Model Comparison via Bayes Factor

Published by Weisser Zwerg Blog on March 7, 2020

Especially for unsupervised learning use-cases model comparison via bayes factor helps you select the best model.

Rationale

If you have a use-case that involves supervised training then methods like cross-validation help you to decide which model works best for your data. But if you have to deal with unsupervised learning use-cases (like density estimation or similar) then a technique like comparing the bayes factor for different models may help you to select the “best” model.

While the technique is in principle simple seeing a few examples in code may help you to get started.

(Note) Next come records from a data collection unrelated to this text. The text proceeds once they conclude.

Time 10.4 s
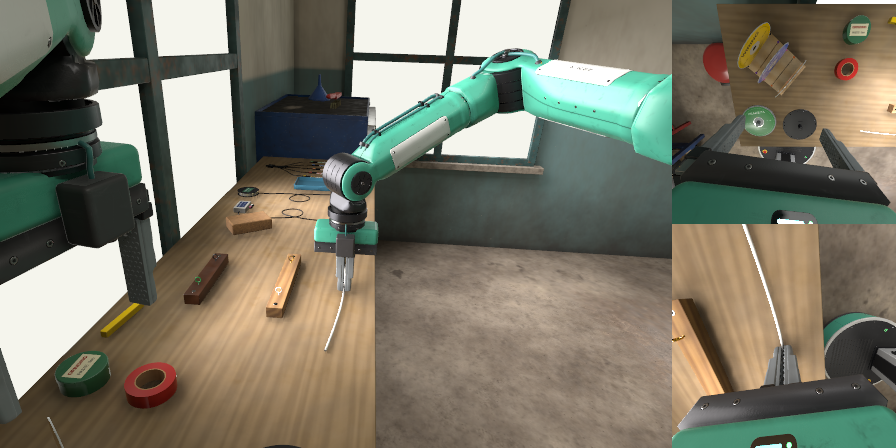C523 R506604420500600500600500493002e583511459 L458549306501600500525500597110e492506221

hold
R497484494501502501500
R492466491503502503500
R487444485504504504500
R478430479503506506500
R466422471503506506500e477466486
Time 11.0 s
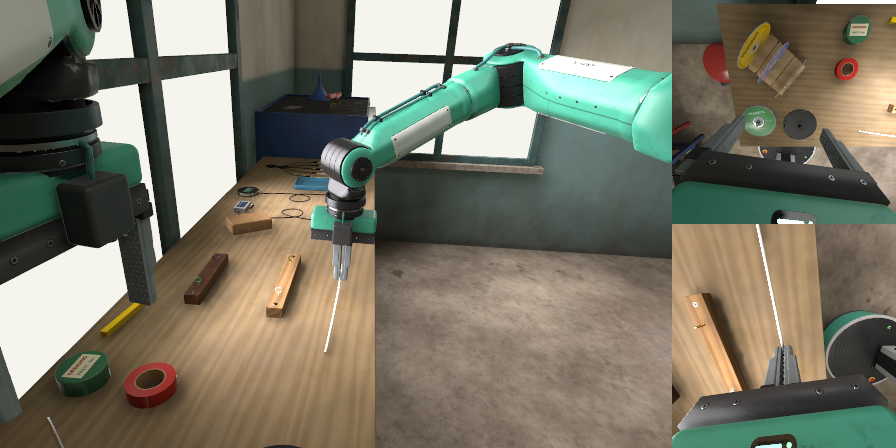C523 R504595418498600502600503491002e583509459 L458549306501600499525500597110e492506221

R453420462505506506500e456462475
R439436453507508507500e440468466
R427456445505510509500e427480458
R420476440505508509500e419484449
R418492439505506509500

Notation / Level of Detail

In my opinion notation is important. My very personal, subjective feeling is that notation of probability theory is lacking^[1]. Often I only understand what the math equations want to tell me when reading the surrounding text. Good math notation would not require the surrounding text, but only the math equations.

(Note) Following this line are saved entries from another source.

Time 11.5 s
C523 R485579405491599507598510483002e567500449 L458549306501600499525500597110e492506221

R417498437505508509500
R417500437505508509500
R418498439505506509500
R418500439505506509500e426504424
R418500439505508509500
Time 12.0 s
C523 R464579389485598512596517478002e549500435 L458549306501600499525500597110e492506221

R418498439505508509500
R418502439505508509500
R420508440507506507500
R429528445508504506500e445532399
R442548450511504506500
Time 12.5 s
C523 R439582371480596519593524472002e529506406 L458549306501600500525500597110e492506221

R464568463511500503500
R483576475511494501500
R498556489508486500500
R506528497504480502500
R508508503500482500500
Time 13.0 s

That is why I decided to be very explicit and “slow” in my explanation of the topic below. Seeing code also may help a lot.

Code

You can find the associated code on github or you browse directly the model-comparison-via-bayes-factor.ipynb jupyter notebook.

Coin flip example

The first time I learned about model comparison and the bayes factor was when I read Doing Bayesian Data Analysis: A Tutorial with R, JAGS, and Stan chapter 10 “Model Comparison and Hierarchical Modeling”. Therefore, the example I’d like to start with is the example used in the book in chapter 10.2 “Two Factories of Coins” (p. 268). You can find the full details of the example in the book, but just quickly: imagine that there are two different factories of coins, the first one producing tail-biased coins and the second one producing head-biased coins. We model the tail-biased coin factory as having a tail-bias distribution $\theta\sim\mathrm{beta}(\theta\,|\,\omega_1(\kappa-2)+1,(1-\omega_1)(\kappa-2)+1)$ with $\omega_1=0.25, \kappa=12$ and then sampling from a bernoulli-distribution with $p=\theta$ . Similarly we model the head-biased coin factory via $\theta\sim\mathrm{beta}(\theta\,|\,\omega_2(\kappa-2)+1,(1-\omega_2)(\kappa-2)+1)$ with $\omega_2=0.75, \kappa=12$ . Don’t worry if you’re not fluent in math, we do the calculations below in numpy. Important is that the book solution gives us values to compare against.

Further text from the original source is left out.